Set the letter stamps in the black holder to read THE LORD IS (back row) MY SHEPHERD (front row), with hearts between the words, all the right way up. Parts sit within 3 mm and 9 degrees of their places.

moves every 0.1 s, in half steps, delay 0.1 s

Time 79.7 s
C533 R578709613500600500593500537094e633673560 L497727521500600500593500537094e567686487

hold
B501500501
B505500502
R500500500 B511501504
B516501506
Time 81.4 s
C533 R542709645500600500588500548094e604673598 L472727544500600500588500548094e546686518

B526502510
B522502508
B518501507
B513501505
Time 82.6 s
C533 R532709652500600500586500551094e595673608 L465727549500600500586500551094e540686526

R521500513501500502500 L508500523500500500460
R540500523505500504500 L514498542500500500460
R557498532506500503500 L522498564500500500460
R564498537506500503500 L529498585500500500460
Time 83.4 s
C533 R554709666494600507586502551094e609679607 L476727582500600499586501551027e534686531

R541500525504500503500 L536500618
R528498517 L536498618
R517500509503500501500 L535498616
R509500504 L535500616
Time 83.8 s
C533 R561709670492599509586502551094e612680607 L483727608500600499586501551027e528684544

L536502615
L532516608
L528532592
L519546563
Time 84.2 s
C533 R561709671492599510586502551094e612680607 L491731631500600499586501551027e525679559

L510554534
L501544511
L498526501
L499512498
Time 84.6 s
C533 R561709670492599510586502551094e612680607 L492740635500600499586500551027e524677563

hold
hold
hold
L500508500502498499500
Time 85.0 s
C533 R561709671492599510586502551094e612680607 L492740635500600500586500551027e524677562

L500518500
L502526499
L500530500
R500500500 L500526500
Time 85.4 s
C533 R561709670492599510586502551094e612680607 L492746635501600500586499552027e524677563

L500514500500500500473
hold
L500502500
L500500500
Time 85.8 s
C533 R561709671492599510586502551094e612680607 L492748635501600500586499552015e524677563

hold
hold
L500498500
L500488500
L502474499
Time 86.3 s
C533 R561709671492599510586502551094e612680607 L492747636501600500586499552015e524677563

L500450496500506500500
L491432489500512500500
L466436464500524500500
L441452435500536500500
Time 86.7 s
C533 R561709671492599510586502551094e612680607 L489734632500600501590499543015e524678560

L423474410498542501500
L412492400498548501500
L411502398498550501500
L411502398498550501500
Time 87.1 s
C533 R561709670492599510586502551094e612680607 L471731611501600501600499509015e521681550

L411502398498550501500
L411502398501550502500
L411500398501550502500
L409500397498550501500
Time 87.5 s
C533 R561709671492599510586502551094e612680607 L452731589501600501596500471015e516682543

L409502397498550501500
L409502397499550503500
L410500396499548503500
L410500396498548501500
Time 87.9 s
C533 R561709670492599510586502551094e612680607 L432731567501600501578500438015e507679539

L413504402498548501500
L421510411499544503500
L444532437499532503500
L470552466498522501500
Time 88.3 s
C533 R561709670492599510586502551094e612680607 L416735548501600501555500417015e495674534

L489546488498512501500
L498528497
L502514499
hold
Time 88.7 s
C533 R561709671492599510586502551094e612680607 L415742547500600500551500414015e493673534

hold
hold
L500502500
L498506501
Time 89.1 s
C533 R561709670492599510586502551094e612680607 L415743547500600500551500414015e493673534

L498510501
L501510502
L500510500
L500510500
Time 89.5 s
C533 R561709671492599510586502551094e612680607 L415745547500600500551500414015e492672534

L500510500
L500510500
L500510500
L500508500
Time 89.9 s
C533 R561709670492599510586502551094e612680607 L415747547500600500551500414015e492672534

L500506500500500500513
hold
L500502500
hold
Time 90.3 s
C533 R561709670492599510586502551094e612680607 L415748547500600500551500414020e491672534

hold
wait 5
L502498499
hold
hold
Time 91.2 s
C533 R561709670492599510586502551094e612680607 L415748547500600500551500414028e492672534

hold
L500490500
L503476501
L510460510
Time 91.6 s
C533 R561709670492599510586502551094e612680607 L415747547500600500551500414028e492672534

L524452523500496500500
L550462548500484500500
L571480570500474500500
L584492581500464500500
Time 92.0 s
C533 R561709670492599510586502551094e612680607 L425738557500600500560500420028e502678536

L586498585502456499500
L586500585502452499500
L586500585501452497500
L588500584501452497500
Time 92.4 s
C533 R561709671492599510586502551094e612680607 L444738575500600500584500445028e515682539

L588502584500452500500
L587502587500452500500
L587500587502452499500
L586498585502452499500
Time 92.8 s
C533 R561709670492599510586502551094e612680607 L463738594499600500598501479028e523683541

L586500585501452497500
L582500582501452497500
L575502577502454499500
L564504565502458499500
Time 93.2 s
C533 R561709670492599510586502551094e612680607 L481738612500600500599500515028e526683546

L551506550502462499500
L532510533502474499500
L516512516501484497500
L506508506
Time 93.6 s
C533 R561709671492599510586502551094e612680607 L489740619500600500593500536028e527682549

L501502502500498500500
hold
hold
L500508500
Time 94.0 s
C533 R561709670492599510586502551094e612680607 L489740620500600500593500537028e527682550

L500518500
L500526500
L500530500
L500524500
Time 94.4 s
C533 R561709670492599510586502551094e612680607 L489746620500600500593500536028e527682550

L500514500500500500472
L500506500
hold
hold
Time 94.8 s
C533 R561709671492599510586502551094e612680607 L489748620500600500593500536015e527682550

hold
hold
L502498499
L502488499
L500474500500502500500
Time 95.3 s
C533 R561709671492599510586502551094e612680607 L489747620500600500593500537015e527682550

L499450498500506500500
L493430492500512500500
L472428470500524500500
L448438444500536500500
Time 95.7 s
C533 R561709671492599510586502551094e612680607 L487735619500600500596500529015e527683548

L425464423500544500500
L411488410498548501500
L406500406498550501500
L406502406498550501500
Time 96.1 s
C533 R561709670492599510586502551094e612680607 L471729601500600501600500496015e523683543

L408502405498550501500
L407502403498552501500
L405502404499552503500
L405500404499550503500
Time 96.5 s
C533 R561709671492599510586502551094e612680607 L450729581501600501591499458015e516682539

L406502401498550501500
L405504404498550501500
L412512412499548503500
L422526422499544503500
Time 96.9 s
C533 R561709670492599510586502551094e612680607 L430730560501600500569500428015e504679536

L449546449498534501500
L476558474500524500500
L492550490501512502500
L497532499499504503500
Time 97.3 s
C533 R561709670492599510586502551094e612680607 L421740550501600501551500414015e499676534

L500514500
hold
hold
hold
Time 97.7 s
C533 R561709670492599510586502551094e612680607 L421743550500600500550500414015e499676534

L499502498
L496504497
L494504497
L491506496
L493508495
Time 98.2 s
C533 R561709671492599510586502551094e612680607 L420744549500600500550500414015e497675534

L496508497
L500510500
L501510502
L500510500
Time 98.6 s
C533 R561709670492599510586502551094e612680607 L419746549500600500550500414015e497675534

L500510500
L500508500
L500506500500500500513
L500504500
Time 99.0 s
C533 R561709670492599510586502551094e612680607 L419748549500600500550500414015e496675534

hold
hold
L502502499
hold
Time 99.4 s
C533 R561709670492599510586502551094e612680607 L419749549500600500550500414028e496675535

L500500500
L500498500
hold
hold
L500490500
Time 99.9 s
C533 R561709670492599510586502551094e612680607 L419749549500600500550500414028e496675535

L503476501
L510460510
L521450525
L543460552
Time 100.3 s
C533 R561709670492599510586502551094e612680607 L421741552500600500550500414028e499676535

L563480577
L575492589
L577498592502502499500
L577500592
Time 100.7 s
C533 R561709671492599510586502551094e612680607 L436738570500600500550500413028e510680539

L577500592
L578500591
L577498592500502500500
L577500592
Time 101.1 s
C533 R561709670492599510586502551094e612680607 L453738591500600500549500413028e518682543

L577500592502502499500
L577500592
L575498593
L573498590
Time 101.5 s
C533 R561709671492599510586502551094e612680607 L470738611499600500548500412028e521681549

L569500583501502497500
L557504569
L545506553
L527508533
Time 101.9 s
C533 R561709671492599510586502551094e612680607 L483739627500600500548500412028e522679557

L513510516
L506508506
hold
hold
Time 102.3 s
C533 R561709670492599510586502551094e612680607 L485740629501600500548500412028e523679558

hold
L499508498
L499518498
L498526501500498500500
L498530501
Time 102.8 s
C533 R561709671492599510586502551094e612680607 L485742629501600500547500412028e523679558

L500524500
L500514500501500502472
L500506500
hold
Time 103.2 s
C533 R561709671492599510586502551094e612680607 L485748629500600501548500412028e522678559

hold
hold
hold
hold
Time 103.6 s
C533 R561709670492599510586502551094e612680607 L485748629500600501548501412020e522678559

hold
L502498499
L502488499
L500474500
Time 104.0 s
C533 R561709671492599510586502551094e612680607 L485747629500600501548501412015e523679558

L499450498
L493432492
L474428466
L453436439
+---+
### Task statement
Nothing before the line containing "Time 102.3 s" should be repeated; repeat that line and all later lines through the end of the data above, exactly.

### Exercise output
Time 102.3 s
C533 R561709670492599510586502551094e612680607 L485740629501600500548500412028e523679558

hold
L499508498
L499518498
L498526501500498500500
L498530501
Time 102.8 s
C533 R561709671492599510586502551094e612680607 L485742629501600500547500412028e523679558

L500524500
L500514500501500502472
L500506500
hold
Time 103.2 s
C533 R561709671492599510586502551094e612680607 L485748629500600501548500412028e522678559

hold
hold
hold
hold
Time 103.6 s
C533 R561709670492599510586502551094e612680607 L485748629500600501548501412020e522678559

hold
L502498499
L502488499
L500474500
Time 104.0 s
C533 R561709671492599510586502551094e612680607 L485747629500600501548501412015e523679558

L499450498
L493432492
L474428466
L453436439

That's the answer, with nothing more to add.